= Kheroth Bose =

Kheroth Mohini Bose, ਖੇਰੋਥ ਮੋਹਿਨੀ ਬੋਸ (c. 1866 – July 1, 1935) was an Indian physician and Christian missionary who operated in the community of Asrapur, India. She was a member of the Church of England Zenana Missionary Society.

== Early life and education ==
Kheroth Bose came to the town of Asrapur as a child to attend a girls' school. Her sister, Mona Bose, also attended the school. At the age of 19, she was sent with her sister to England to study medical care. For 18 months, she learned how to care for female patients in India. Her training was mostly at the Hospital for Women and Children in England and the home of an English doctor, where she also stayed during her time there. She also received some training at Great Ormond Street Hospital.

== Service ==
After her return from England in 1889, Bose was put in charge of the medical mission in Asrapur. A short time later, the hospital at Asrapur was built, and Bose led the staff. For fifty years, she was a medical professional in the region. Bose was responsible for the medical care of around 1,000 people in Asrapur, who were both English and Indian. She was also a trained midwife. Bose spoke both Punjabi and English. As a devout Christian, she was heavily involved in the religious life of the town. She was a frequent contributor to a missionary newspaper called India's Women and China's Daughters, where she chronicled the religious events of the town and her care milestones. Bose wrote a book titled The village of hope, or, The history of Asrapur.

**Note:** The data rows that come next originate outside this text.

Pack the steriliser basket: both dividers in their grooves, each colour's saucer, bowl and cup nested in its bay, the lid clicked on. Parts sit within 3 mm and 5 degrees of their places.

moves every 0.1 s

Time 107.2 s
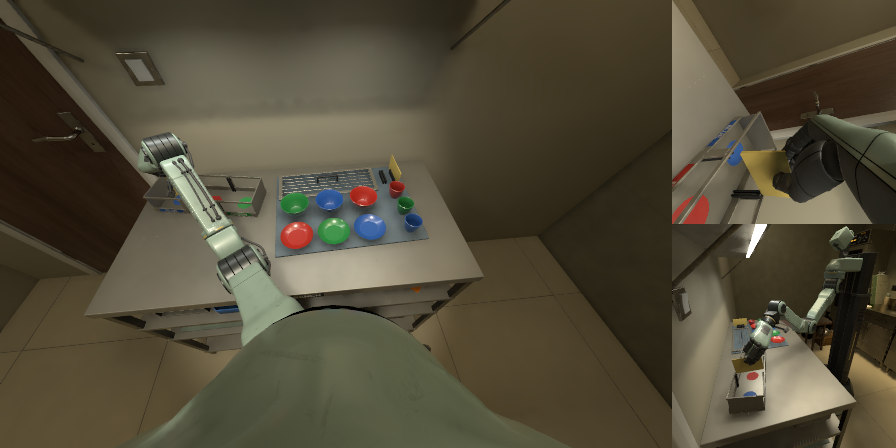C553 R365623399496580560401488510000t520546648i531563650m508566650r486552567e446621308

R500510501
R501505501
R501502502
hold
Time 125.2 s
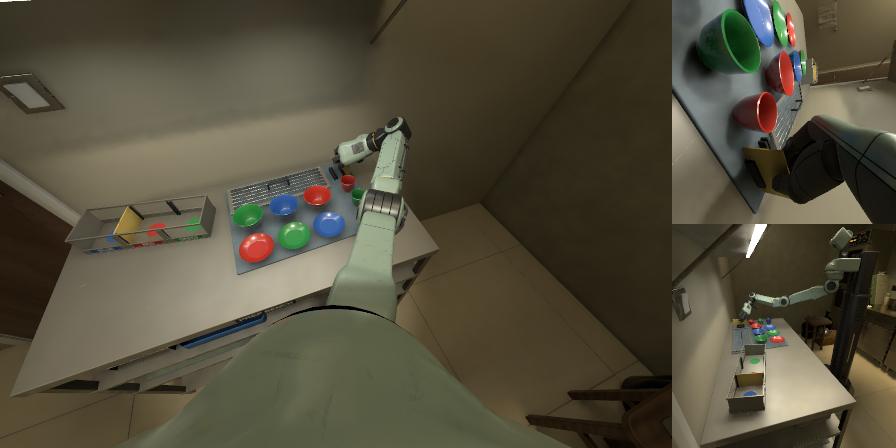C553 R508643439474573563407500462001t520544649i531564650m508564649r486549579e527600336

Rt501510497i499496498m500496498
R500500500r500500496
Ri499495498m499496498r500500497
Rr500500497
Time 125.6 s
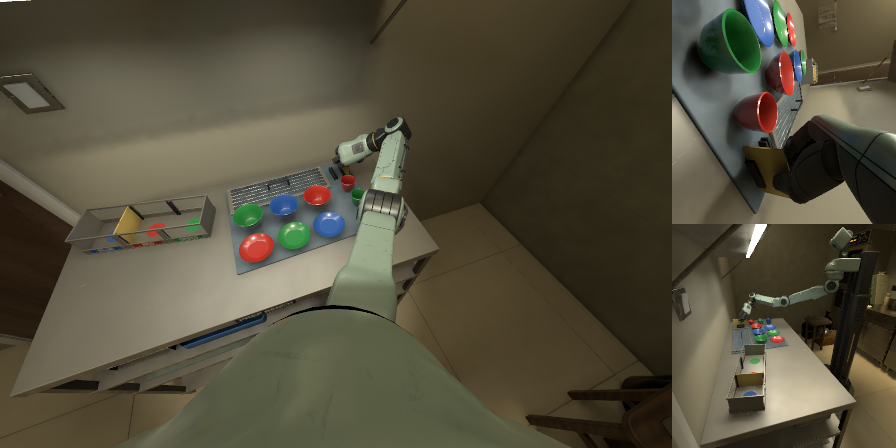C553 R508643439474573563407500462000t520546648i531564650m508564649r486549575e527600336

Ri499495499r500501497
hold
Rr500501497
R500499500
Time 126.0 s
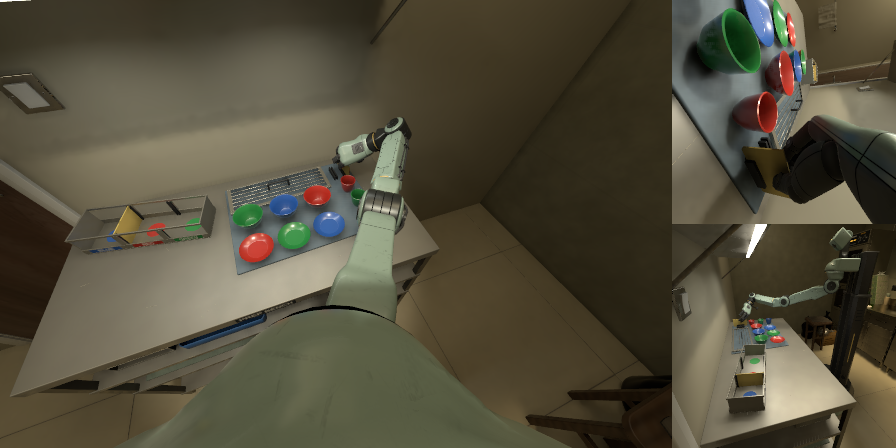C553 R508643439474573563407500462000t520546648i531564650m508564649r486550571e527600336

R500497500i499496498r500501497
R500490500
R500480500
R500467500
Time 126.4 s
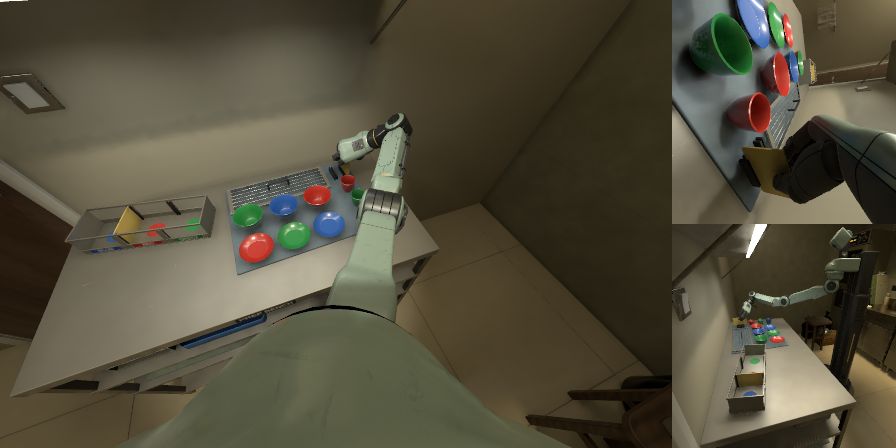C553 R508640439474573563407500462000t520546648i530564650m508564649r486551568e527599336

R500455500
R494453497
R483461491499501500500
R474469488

Bose was one of the founders of the Lady Irwin Tuberculosis Sanatorium.

== Death and legacy ==
Bose sent in her letter of resignation in October 1934 and retired on January 1, 1935. She remained close to the mission and visited frequently. She was sent to London for surgery due to the illness, undisclosed in official documents, that eventually killed her. She died on July 1, 1935, at the age of 69, at the Foreman College house in Lahore, Pakistan.